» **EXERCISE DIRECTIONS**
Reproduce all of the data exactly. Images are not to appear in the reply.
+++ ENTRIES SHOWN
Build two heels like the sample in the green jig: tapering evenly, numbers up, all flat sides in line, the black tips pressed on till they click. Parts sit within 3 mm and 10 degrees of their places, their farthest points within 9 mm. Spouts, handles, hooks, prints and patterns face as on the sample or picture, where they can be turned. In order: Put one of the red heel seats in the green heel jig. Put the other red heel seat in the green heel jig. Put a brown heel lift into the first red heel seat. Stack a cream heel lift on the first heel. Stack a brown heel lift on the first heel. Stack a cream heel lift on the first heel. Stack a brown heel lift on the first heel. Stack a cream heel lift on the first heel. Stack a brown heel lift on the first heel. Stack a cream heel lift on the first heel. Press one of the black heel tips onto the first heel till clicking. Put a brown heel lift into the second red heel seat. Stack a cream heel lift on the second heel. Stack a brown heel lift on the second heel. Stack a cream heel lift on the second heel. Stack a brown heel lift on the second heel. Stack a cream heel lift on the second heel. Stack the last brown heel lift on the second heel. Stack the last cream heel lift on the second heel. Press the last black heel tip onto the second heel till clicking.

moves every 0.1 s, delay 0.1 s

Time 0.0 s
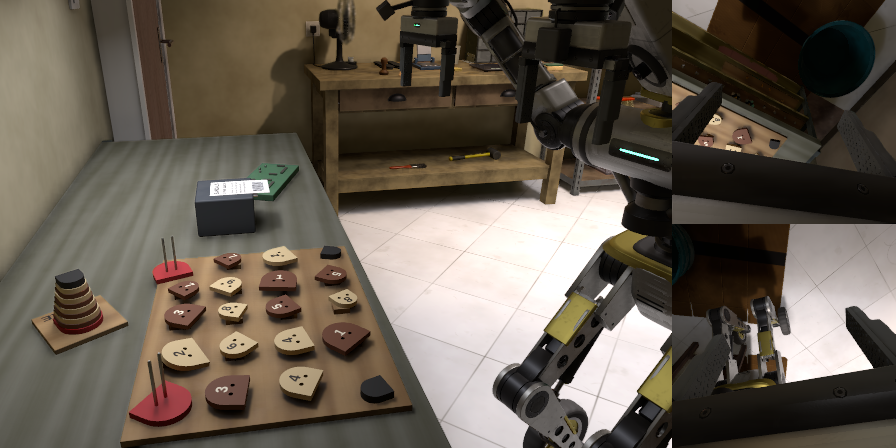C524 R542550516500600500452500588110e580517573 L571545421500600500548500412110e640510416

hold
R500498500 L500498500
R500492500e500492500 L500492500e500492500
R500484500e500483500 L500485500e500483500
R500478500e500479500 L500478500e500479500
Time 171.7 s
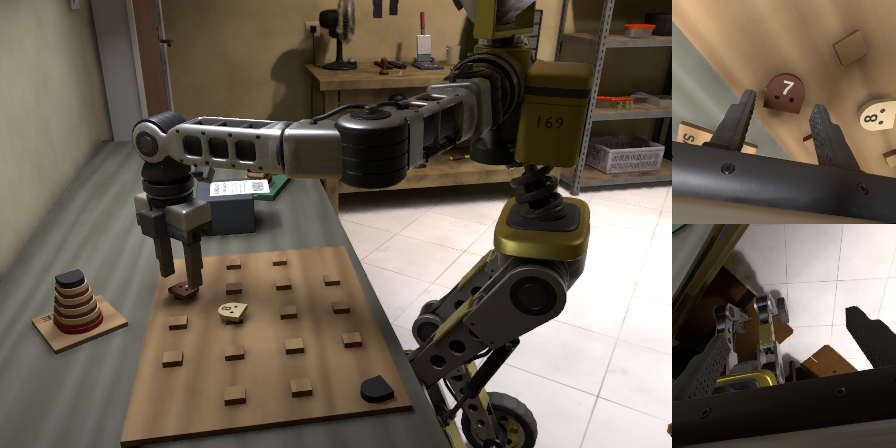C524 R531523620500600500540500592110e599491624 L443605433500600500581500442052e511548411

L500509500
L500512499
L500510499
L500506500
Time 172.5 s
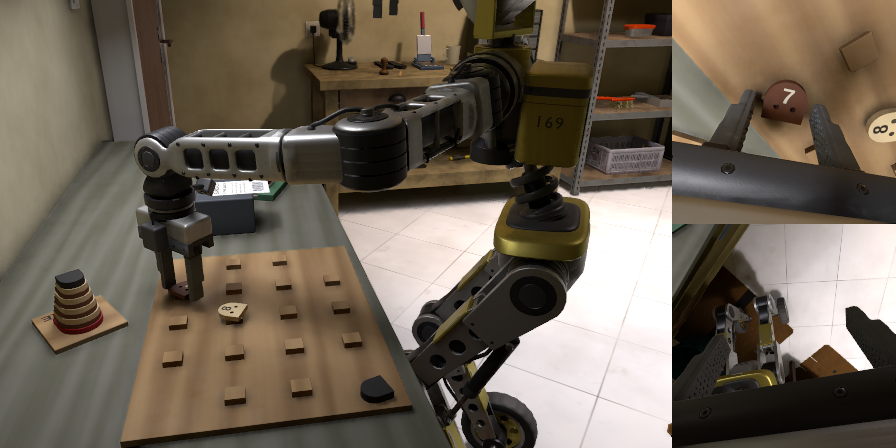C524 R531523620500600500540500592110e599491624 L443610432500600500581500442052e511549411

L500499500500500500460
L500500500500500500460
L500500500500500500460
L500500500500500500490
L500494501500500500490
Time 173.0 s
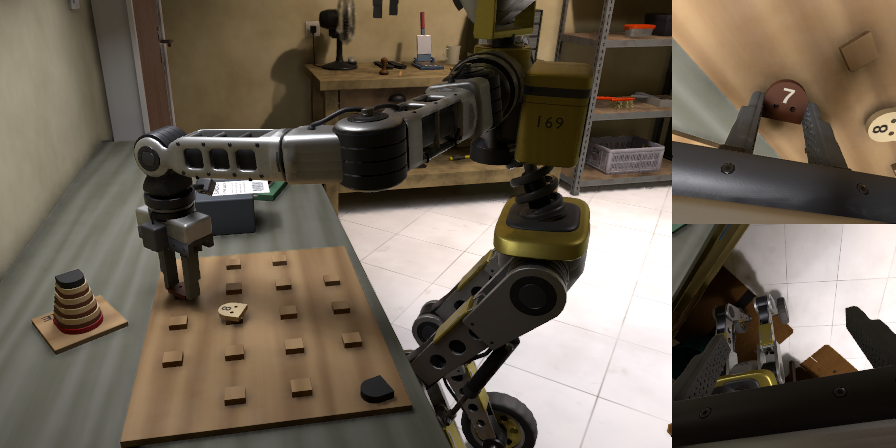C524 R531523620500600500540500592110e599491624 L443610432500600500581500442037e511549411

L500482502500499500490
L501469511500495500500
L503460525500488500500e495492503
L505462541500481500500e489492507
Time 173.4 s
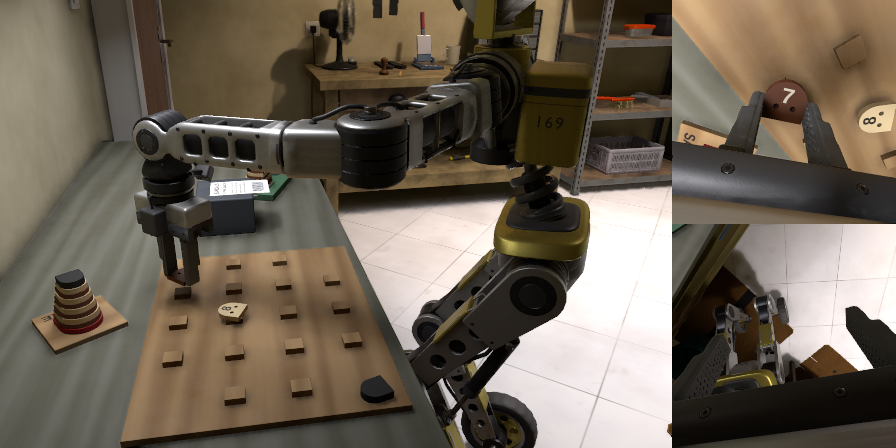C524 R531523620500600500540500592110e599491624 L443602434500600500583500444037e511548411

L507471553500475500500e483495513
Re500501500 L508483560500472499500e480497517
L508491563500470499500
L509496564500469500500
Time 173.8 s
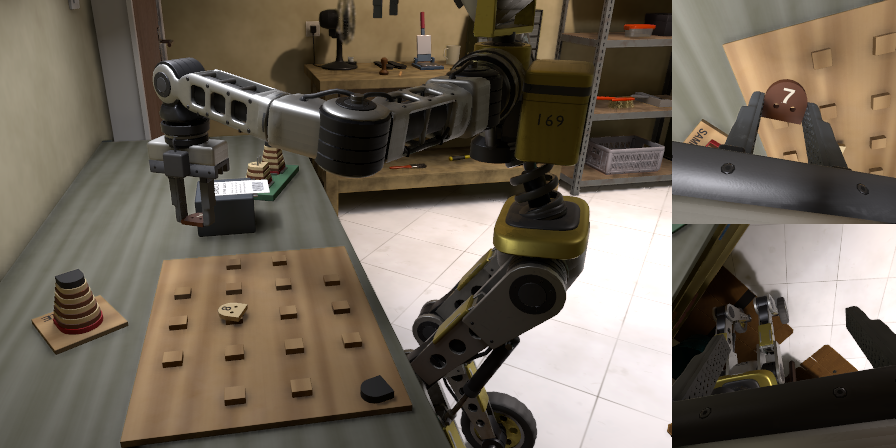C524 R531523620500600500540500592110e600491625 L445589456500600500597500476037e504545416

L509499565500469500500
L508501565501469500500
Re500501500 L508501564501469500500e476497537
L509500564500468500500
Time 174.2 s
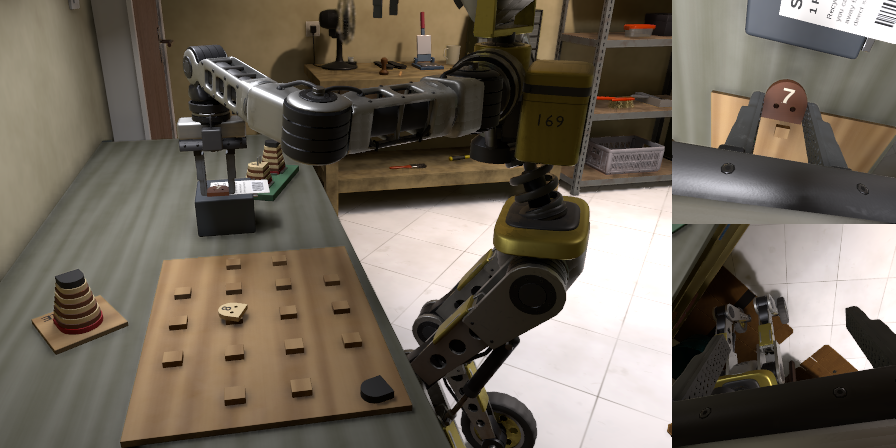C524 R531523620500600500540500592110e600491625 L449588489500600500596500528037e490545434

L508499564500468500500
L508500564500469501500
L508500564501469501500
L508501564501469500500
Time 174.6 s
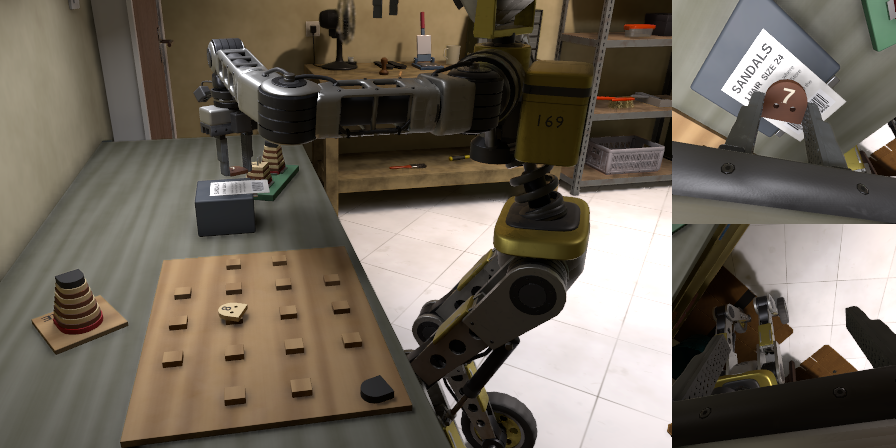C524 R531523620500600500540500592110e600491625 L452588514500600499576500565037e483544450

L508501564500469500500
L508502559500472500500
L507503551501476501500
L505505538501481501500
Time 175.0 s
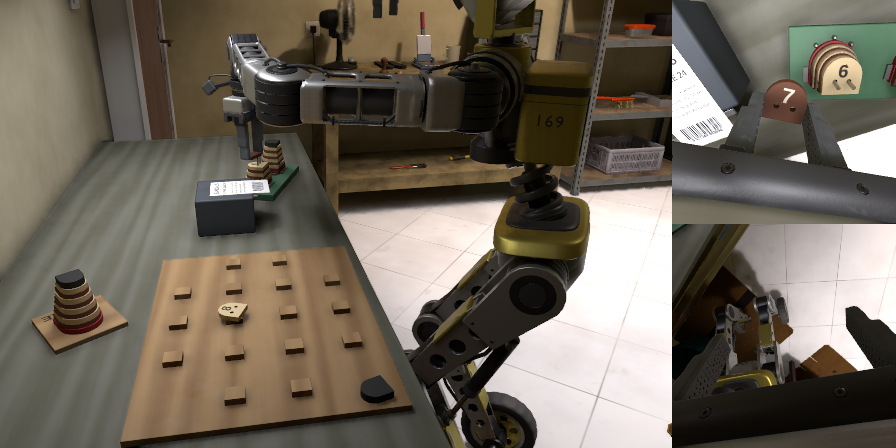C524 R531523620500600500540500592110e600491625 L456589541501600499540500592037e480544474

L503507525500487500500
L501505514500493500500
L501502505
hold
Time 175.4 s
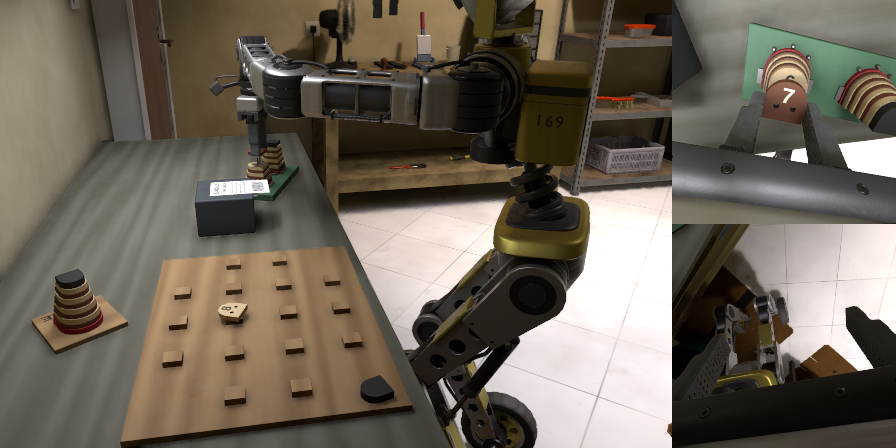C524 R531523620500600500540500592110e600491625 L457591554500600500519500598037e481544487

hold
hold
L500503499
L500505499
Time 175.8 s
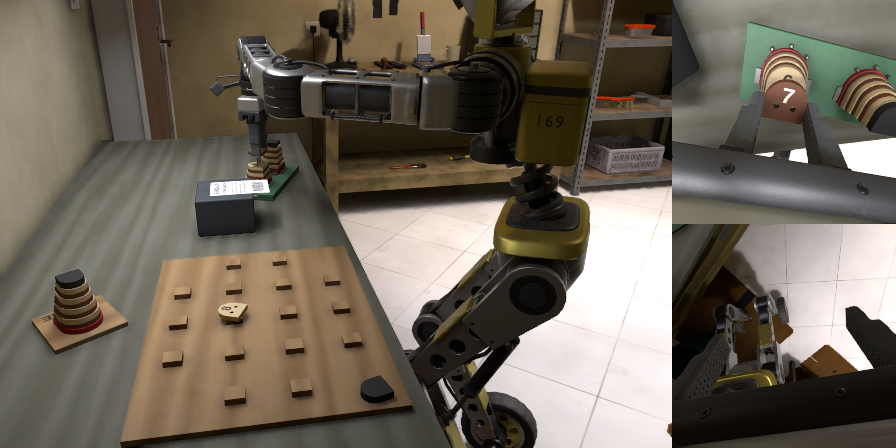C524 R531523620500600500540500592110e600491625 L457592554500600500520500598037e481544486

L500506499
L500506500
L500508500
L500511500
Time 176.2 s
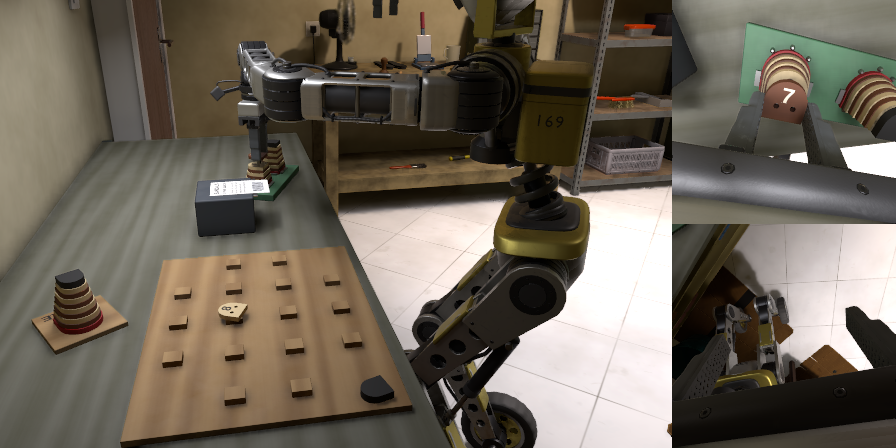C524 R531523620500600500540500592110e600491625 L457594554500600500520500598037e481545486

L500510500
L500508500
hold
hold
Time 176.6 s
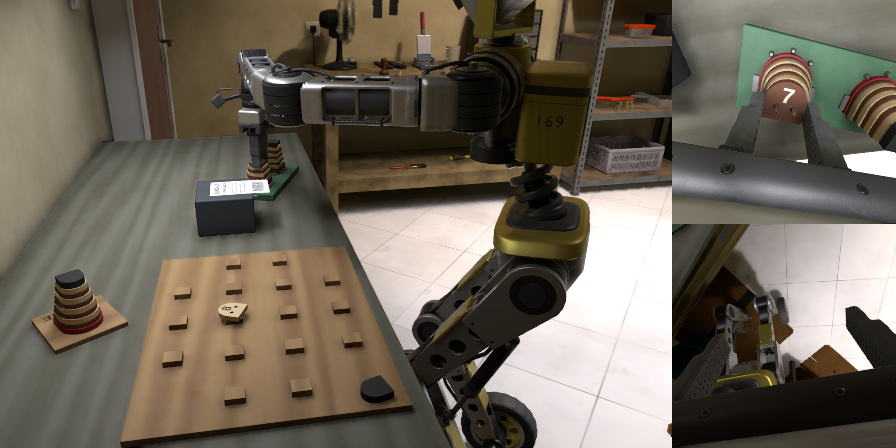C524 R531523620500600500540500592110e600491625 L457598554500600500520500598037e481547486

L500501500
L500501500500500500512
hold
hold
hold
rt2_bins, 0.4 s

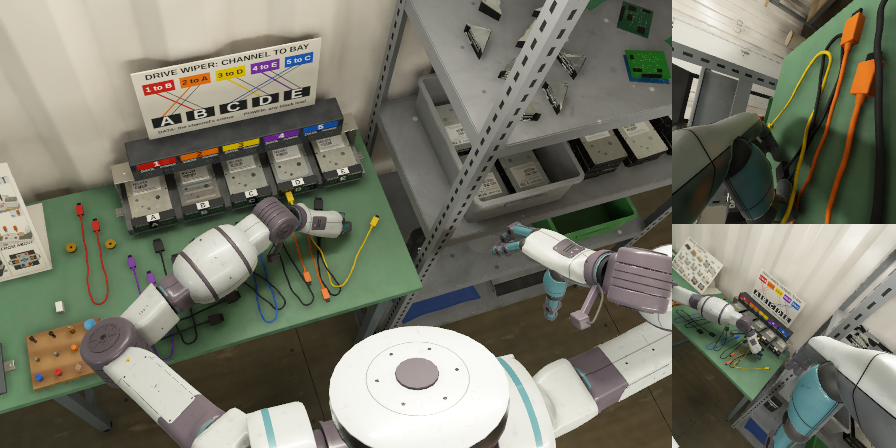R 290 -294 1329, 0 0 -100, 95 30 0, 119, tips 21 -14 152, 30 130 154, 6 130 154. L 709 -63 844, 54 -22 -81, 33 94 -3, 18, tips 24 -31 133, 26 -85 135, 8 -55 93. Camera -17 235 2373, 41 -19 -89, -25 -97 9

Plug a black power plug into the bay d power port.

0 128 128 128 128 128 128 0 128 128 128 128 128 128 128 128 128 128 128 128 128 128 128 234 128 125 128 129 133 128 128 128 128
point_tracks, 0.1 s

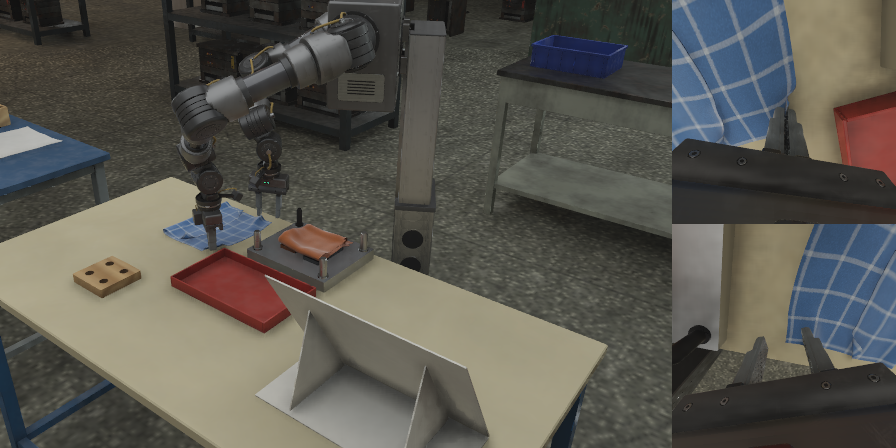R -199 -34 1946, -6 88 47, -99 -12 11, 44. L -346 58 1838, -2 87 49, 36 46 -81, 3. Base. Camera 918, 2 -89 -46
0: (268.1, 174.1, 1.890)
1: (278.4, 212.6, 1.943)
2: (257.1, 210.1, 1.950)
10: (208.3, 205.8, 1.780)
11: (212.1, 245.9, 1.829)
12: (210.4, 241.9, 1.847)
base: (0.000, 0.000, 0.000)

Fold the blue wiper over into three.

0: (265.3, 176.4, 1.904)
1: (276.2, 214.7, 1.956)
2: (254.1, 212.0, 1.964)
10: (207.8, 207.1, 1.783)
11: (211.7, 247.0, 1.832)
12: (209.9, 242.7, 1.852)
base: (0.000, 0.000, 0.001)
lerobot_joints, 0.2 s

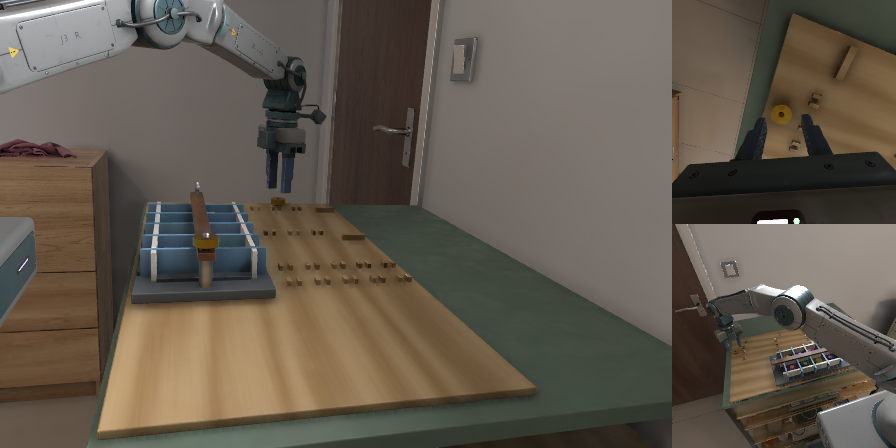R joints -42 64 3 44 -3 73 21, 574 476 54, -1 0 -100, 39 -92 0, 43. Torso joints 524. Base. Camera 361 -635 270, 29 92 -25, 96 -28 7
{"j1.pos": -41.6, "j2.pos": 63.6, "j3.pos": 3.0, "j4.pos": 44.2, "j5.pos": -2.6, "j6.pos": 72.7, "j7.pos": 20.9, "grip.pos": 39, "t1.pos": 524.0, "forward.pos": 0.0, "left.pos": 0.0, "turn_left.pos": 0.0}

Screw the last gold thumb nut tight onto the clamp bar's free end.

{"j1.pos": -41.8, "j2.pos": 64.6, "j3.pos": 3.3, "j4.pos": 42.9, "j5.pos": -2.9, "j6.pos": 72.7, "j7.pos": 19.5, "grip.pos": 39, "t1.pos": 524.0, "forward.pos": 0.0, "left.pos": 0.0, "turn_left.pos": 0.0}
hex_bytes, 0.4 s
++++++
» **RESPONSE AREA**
Build two heels like the sample in the green jig: tapering evenly, numbers up, all flat sides in line, the black tips pressed on till they click. Parts sit within 3 mm and 10 degrees of their places, their farthest points within 9 mm. Spouts, handles, hooks, prints and patterns face as on the sample or picture, where they can be turned. In order: Put one of the red heel seats in the green heel jig. Put the other red heel seat in the green heel jig. Put a brown heel lift into the first red heel seat. Stack a cream heel lift on the first heel. Stack a brown heel lift on the first heel. Stack a cream heel lift on the first heel. Stack a brown heel lift on the first heel. Stack a cream heel lift on the first heel. Stack a brown heel lift on the first heel. Stack a cream heel lift on the first heel. Press one of the black heel tips onto the first heel till clicking. Put a brown heel lift into the second red heel seat. Stack a cream heel lift on the second heel. Stack a brown heel lift on the second heel. Stack a cream heel lift on the second heel. Stack a brown heel lift on the second heel. Stack a cream heel lift on the second heel. Stack the last brown heel lift on the second heel. Stack the last cream heel lift on the second heel. Press the last black heel tip onto the second heel till clicking.

moves every 0.1 s, delay 0.1 s

Time 0.0 s
C524 R542550516500600500452500588110e580517573 L571545421500600500548500412110e640510416

hold
R500498500 L500498500
R500492500e500492500 L500492500e500492500
R500484500e500483500 L500485500e500483500
R500478500e500479500 L500478500e500479500
Time 171.7 s
C524 R531523620500600500540500592110e599491624 L443605433500600500581500442052e511548411

L500509500
L500512499
L500510499
L500506500
Time 172.5 s
C524 R531523620500600500540500592110e599491624 L443610432500600500581500442052e511549411

L500499500500500500460
L500500500500500500460
L500500500500500500460
L500500500500500500490
L500494501500500500490
Time 173.0 s
C524 R531523620500600500540500592110e599491624 L443610432500600500581500442037e511549411

L500482502500499500490
L501469511500495500500
L503460525500488500500e495492503
L505462541500481500500e489492507
Time 173.4 s
C524 R531523620500600500540500592110e599491624 L443602434500600500583500444037e511548411

L507471553500475500500e483495513
Re500501500 L508483560500472499500e480497517
L508491563500470499500
L509496564500469500500
Time 173.8 s
C524 R531523620500600500540500592110e600491625 L445589456500600500597500476037e504545416

L509499565500469500500
L508501565501469500500
Re500501500 L508501564501469500500e476497537
L509500564500468500500
Time 174.2 s
C524 R531523620500600500540500592110e600491625 L449588489500600500596500528037e490545434

L508499564500468500500
L508500564500469501500
L508500564501469501500
L508501564501469500500
Time 174.6 s
C524 R531523620500600500540500592110e600491625 L452588514500600499576500565037e483544450

L508501564500469500500
L508502559500472500500
L507503551501476501500
L505505538501481501500
Time 175.0 s
C524 R531523620500600500540500592110e600491625 L456589541501600499540500592037e480544474

L503507525500487500500
L501505514500493500500
L501502505
hold
Time 175.4 s
C524 R531523620500600500540500592110e600491625 L457591554500600500519500598037e481544487

hold
hold
L500503499
L500505499
Time 175.8 s
C524 R531523620500600500540500592110e600491625 L457592554500600500520500598037e481544486

L500506499
L500506500
L500508500
L500511500
Time 176.2 s
C524 R531523620500600500540500592110e600491625 L457594554500600500520500598037e481545486

L500510500
L500508500
hold
hold
Time 176.6 s
C524 R531523620500600500540500592110e600491625 L457598554500600500520500598037e481547486

L500501500
L500501500500500500512
hold
hold
hold
rt2_bins, 0.4 s

R 290 -294 1329, 0 0 -100, 95 30 0, 119, tips 21 -14 152, 30 130 154, 6 130 154. L 709 -63 844, 54 -22 -81, 33 94 -3, 18, tips 24 -31 133, 26 -85 135, 8 -55 93. Camera -17 235 2373, 41 -19 -89, -25 -97 9

Plug a black power plug into the bay d power port.

0 128 128 128 128 128 128 0 128 128 128 128 128 128 128 128 128 128 128 128 128 128 128 234 128 125 128 129 133 128 128 128 128
point_tracks, 0.1 s

R -199 -34 1946, -6 88 47, -99 -12 11, 44. L -346 58 1838, -2 87 49, 36 46 -81, 3. Base. Camera 918, 2 -89 -46
0: (268.1, 174.1, 1.890)
1: (278.4, 212.6, 1.943)
2: (257.1, 210.1, 1.950)
10: (208.3, 205.8, 1.780)
11: (212.1, 245.9, 1.829)
12: (210.4, 241.9, 1.847)
base: (0.000, 0.000, 0.000)

Fold the blue wiper over into three.

0: (265.3, 176.4, 1.904)
1: (276.2, 214.7, 1.956)
2: (254.1, 212.0, 1.964)
10: (207.8, 207.1, 1.783)
11: (211.7, 247.0, 1.832)
12: (209.9, 242.7, 1.852)
base: (0.000, 0.000, 0.001)
lerobot_joints, 0.2 s

R joints -42 64 3 44 -3 73 21, 574 476 54, -1 0 -100, 39 -92 0, 43. Torso joints 524. Base. Camera 361 -635 270, 29 92 -25, 96 -28 7
{"j1.pos": -41.6, "j2.pos": 63.6, "j3.pos": 3.0, "j4.pos": 44.2, "j5.pos": -2.6, "j6.pos": 72.7, "j7.pos": 20.9, "grip.pos": 39, "t1.pos": 524.0, "forward.pos": 0.0, "left.pos": 0.0, "turn_left.pos": 0.0}

Screw the last gold thumb nut tight onto the clamp bar's free end.

{"j1.pos": -41.8, "j2.pos": 64.6, "j3.pos": 3.3, "j4.pos": 42.9, "j5.pos": -2.9, "j6.pos": 72.7, "j7.pos": 19.5, "grip.pos": 39, "t1.pos": 524.0, "forward.pos": 0.0, "left.pos": 0.0, "turn_left.pos": 0.0}
hex_bytes, 0.4 s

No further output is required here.